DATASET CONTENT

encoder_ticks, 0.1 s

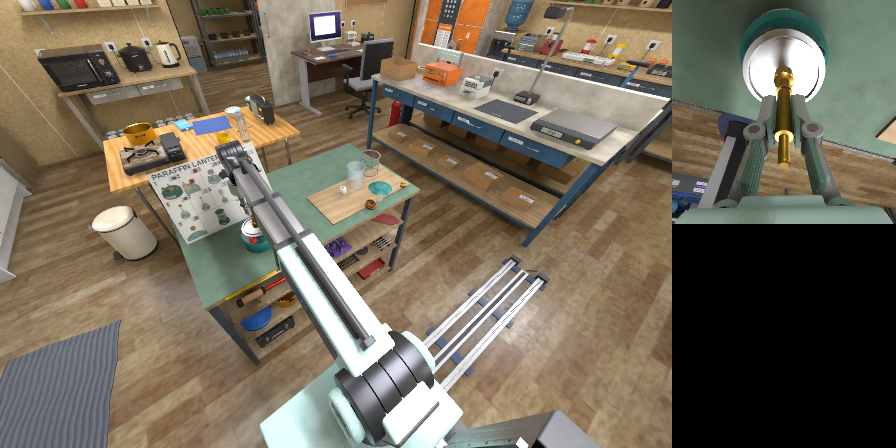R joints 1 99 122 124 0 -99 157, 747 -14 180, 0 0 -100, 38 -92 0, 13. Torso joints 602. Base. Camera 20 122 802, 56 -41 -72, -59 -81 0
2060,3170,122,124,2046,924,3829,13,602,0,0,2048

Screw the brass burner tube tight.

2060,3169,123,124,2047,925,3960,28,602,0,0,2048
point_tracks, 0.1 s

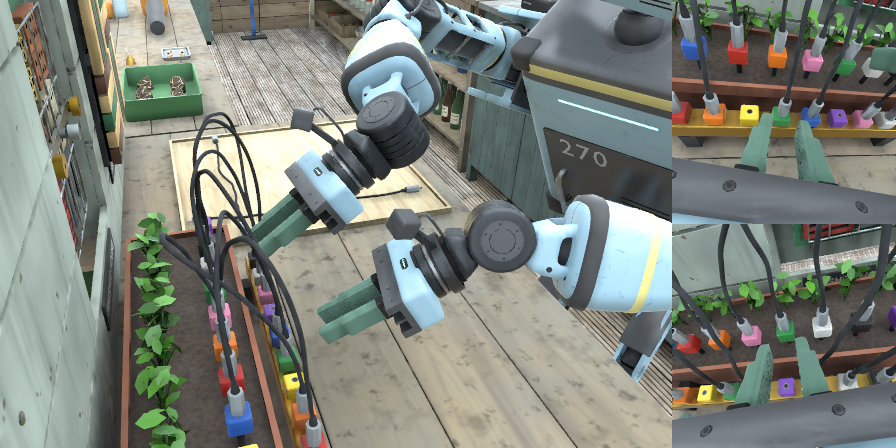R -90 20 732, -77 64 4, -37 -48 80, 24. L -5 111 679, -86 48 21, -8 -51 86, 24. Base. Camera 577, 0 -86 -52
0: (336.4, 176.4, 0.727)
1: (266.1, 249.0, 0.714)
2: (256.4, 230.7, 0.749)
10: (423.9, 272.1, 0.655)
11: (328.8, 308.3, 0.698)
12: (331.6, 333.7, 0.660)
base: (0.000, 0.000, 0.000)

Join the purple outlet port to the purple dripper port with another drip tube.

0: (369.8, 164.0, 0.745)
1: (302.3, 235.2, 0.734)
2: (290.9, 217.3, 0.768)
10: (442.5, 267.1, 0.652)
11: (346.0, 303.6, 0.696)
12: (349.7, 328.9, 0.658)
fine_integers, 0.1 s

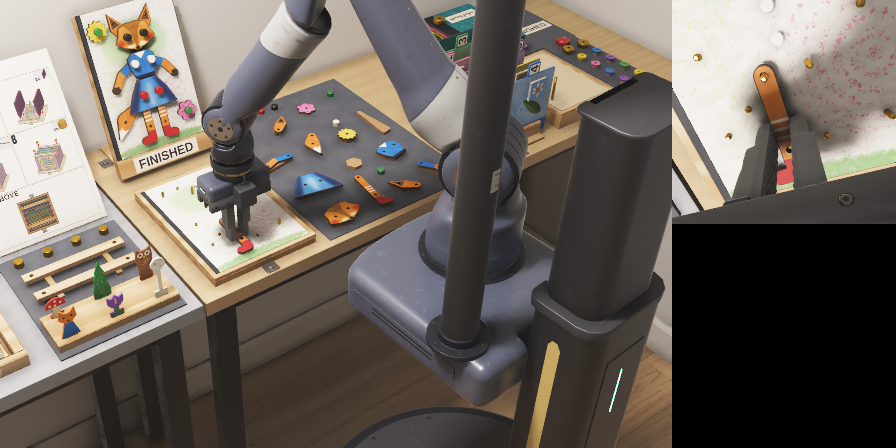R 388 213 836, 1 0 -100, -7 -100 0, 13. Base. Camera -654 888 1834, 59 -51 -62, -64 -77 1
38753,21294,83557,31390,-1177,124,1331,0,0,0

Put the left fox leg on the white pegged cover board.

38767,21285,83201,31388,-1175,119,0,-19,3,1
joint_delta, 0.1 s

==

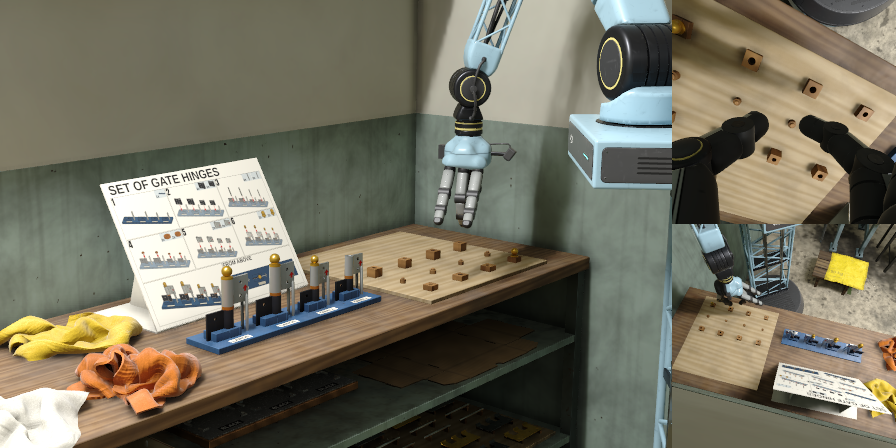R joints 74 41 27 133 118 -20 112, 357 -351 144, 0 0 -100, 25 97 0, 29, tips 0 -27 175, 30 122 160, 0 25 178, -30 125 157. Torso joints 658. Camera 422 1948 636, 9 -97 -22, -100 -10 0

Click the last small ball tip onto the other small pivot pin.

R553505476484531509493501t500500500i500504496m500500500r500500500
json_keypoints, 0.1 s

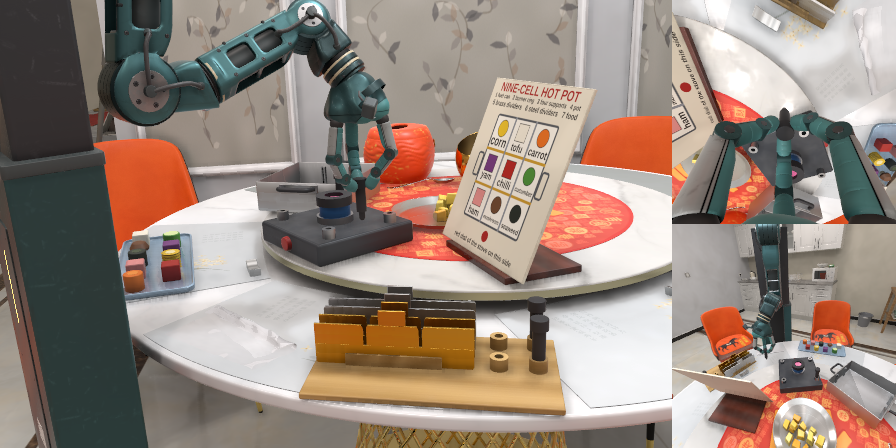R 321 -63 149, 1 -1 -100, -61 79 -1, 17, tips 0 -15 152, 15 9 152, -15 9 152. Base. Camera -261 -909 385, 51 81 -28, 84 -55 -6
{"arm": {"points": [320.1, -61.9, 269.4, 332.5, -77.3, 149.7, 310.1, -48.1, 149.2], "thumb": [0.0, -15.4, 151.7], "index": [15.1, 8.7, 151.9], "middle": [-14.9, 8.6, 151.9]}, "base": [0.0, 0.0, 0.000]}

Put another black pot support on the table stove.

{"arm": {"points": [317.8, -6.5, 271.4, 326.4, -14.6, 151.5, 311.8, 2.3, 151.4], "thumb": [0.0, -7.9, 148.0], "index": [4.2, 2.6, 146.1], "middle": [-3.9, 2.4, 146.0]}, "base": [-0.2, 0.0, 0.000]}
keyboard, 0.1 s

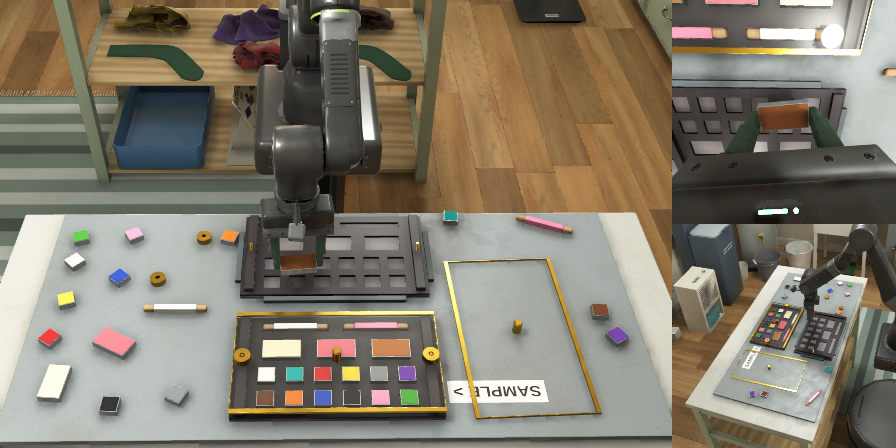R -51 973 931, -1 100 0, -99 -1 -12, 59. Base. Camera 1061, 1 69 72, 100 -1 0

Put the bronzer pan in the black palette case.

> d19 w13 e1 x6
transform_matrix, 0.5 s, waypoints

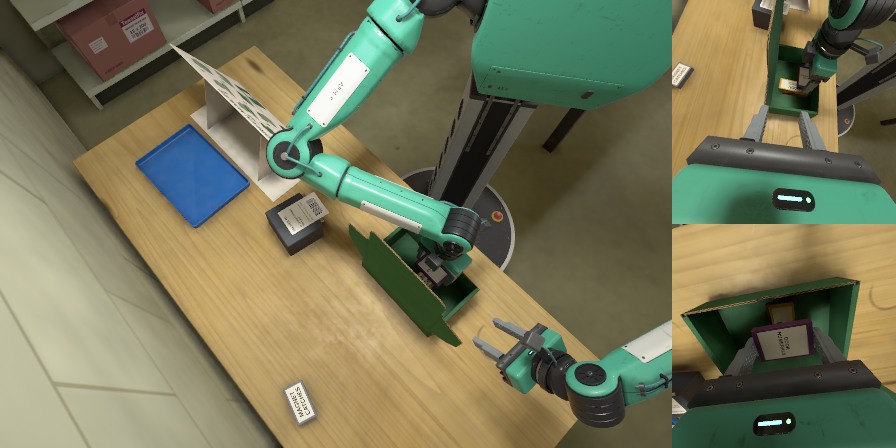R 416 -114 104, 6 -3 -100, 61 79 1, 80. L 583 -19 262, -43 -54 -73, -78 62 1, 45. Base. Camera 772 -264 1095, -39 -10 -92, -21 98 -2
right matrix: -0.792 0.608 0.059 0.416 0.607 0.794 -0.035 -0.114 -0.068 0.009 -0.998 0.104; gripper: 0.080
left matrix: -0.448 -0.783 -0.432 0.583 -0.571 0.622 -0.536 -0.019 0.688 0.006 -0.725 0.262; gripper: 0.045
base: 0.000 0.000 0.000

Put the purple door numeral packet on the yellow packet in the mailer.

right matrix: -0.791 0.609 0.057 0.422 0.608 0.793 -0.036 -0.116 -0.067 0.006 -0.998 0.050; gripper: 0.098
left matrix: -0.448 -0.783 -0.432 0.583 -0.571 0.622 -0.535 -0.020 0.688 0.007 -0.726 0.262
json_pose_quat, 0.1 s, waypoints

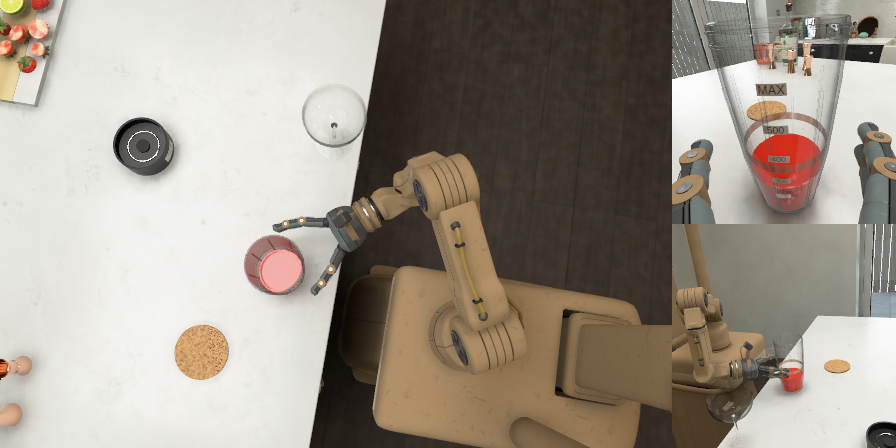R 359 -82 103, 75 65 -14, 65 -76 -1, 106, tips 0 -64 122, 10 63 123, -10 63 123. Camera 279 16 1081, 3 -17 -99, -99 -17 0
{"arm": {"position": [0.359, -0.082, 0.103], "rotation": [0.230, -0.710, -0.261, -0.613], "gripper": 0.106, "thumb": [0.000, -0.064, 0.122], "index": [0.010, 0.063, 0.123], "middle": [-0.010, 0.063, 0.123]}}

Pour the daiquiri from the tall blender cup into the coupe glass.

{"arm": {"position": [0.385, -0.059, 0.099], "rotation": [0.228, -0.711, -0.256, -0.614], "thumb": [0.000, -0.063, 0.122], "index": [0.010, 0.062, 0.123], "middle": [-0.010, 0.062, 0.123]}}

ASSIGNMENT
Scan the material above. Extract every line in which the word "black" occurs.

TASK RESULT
Put another black pot support on the table stove.
Put the bronzer pan in the black palette case.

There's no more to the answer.